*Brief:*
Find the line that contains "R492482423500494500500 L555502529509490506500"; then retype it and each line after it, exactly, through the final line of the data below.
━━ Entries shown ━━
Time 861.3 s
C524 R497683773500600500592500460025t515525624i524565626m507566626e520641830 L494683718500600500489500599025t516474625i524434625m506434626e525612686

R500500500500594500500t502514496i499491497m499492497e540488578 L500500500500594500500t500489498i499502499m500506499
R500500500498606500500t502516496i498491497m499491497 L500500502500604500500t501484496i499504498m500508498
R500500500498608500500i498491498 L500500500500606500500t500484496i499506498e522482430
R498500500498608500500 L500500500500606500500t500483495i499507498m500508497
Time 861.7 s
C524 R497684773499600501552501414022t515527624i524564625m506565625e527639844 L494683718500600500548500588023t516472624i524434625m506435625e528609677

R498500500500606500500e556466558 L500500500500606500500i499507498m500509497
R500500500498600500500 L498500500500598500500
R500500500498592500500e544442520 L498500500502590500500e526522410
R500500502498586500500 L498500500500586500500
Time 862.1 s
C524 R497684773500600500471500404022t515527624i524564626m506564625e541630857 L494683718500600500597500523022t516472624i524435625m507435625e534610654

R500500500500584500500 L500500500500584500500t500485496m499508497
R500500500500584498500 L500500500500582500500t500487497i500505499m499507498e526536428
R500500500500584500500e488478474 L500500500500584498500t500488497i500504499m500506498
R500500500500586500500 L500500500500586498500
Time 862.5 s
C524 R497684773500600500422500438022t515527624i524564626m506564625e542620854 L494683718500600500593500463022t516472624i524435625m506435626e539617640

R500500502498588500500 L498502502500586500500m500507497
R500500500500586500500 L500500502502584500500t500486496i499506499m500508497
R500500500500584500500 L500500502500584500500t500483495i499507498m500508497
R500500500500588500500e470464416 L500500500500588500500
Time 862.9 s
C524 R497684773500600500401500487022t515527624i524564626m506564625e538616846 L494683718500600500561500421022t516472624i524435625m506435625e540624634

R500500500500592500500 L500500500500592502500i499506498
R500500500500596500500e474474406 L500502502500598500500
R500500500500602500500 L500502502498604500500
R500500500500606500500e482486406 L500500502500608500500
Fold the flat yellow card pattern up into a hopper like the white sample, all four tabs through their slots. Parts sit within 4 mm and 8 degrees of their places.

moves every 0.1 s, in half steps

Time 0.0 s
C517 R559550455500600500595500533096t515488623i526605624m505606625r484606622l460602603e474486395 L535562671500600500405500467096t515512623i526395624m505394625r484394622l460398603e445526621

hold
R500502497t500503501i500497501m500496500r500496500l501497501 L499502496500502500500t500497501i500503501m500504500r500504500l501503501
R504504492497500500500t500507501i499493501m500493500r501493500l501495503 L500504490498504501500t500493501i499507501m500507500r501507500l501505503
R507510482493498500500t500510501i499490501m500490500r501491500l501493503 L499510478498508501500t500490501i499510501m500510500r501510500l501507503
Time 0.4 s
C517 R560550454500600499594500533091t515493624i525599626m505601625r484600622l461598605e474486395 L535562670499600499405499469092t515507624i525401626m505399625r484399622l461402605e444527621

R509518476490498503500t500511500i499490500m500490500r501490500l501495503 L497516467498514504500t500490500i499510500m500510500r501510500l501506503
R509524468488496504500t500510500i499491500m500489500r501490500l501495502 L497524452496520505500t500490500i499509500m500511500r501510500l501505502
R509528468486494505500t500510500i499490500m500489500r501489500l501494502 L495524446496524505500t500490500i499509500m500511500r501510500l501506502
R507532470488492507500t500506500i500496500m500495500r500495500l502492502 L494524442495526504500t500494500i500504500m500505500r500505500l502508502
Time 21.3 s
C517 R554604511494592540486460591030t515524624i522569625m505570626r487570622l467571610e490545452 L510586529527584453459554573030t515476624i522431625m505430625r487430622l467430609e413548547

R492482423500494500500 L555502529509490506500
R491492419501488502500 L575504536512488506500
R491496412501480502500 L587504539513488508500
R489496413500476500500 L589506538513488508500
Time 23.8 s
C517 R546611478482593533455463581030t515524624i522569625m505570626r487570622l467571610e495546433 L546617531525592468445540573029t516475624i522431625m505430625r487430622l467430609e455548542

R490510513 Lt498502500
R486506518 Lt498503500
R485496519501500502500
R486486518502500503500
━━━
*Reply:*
R492482423500494500500 L555502529509490506500
R491492419501488502500 L575504536512488506500
R491496412501480502500 L587504539513488508500
R489496413500476500500 L589506538513488508500
Time 23.8 s
C517 R546611478482593533455463581030t515524624i522569625m505570626r487570622l467571610e495546433 L546617531525592468445540573029t516475624i522431625m505430625r487430622l467430609e455548542

R490510513 Lt498502500
R486506518 Lt498503500
R485496519501500502500
R486486518502500503500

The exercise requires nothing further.